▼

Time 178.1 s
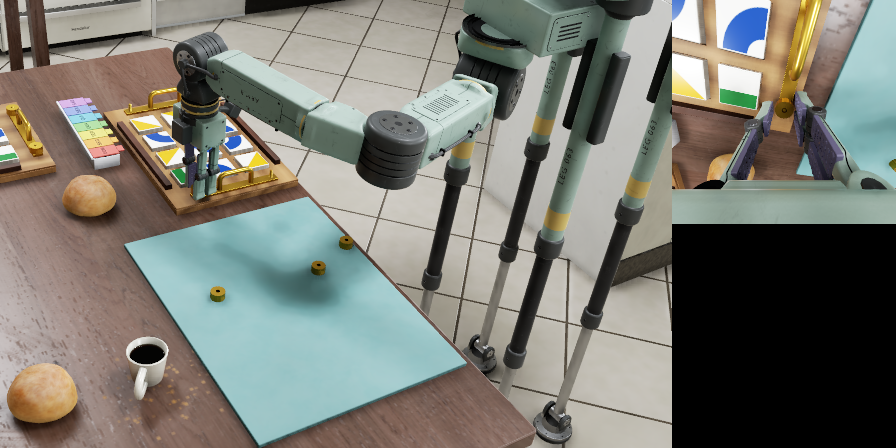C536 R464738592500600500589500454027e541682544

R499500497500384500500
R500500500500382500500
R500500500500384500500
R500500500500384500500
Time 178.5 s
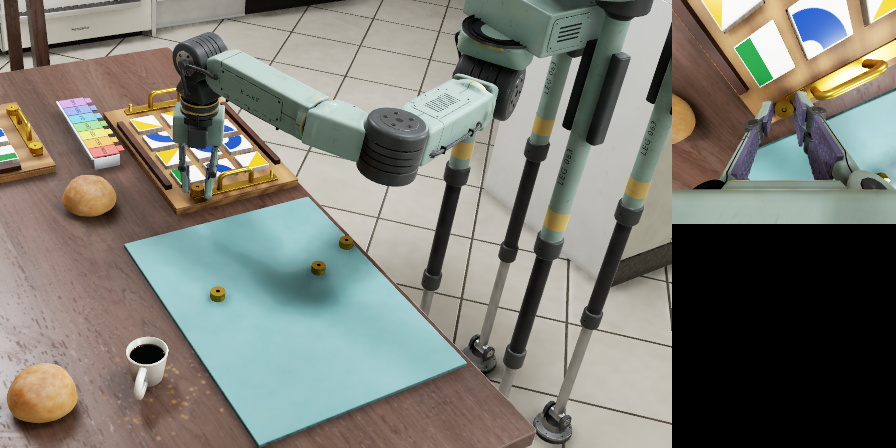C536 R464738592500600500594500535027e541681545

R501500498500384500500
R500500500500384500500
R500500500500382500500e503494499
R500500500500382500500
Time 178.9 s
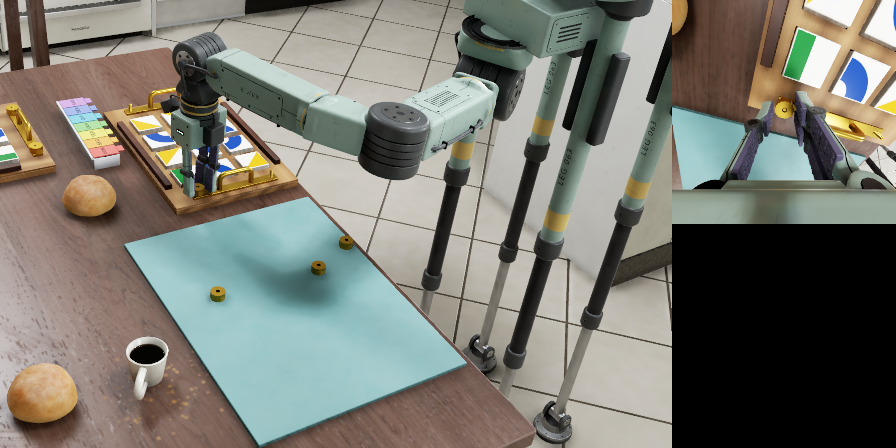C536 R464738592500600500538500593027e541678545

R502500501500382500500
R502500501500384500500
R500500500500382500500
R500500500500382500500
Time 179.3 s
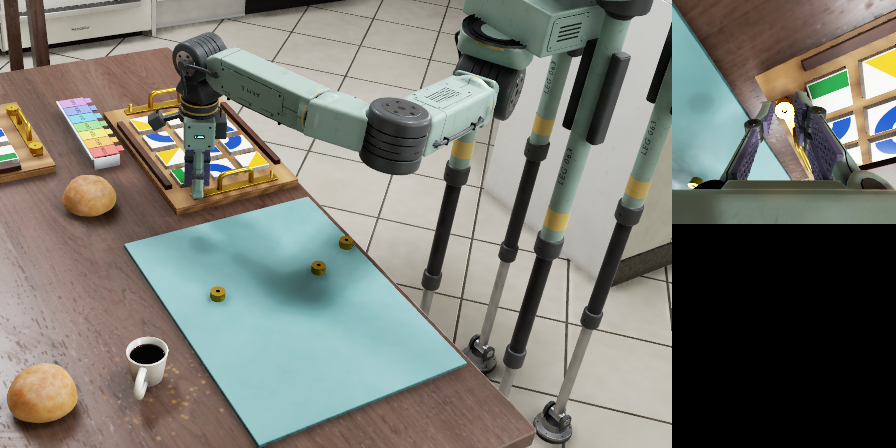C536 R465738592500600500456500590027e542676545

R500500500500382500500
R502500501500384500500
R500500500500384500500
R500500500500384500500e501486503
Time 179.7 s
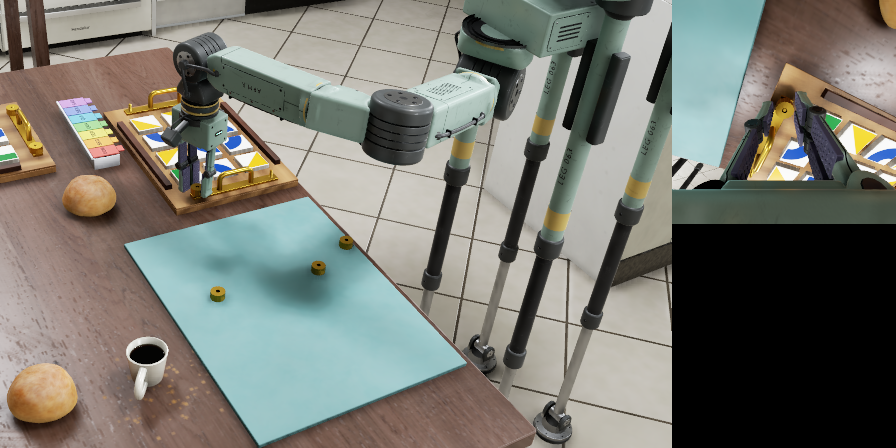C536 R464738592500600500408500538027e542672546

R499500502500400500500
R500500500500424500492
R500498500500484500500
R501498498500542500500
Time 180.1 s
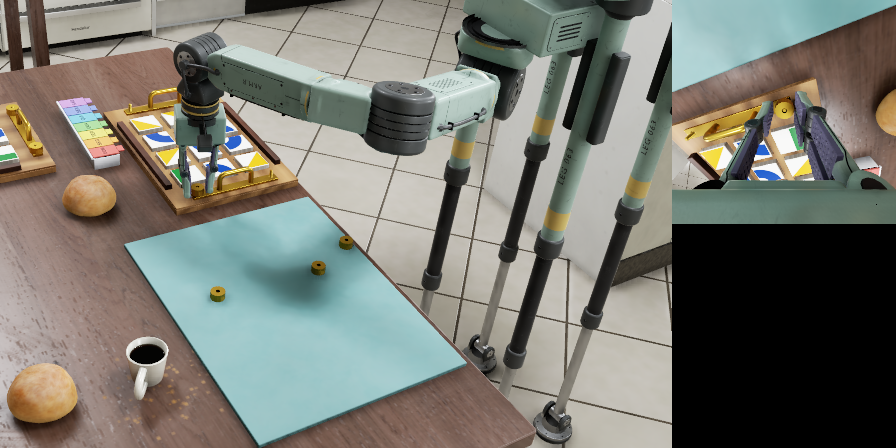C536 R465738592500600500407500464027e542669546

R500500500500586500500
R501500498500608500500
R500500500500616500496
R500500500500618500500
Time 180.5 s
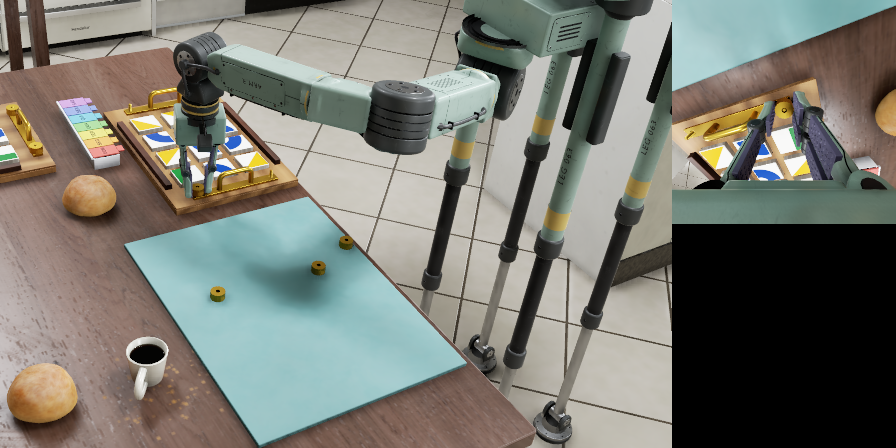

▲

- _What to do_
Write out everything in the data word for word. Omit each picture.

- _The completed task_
Time 178.1 s
C536 R464738592500600500589500454027e541682544

R499500497500384500500
R500500500500382500500
R500500500500384500500
R500500500500384500500
Time 178.5 s
C536 R464738592500600500594500535027e541681545

R501500498500384500500
R500500500500384500500
R500500500500382500500e503494499
R500500500500382500500
Time 178.9 s
C536 R464738592500600500538500593027e541678545

R502500501500382500500
R502500501500384500500
R500500500500382500500
R500500500500382500500
Time 179.3 s
C536 R465738592500600500456500590027e542676545

R500500500500382500500
R502500501500384500500
R500500500500384500500
R500500500500384500500e501486503
Time 179.7 s
C536 R464738592500600500408500538027e542672546

R499500502500400500500
R500500500500424500492
R500498500500484500500
R501498498500542500500
Time 180.1 s
C536 R465738592500600500407500464027e542669546

R500500500500586500500
R501500498500608500500
R500500500500616500496
R500500500500618500500
Time 180.5 s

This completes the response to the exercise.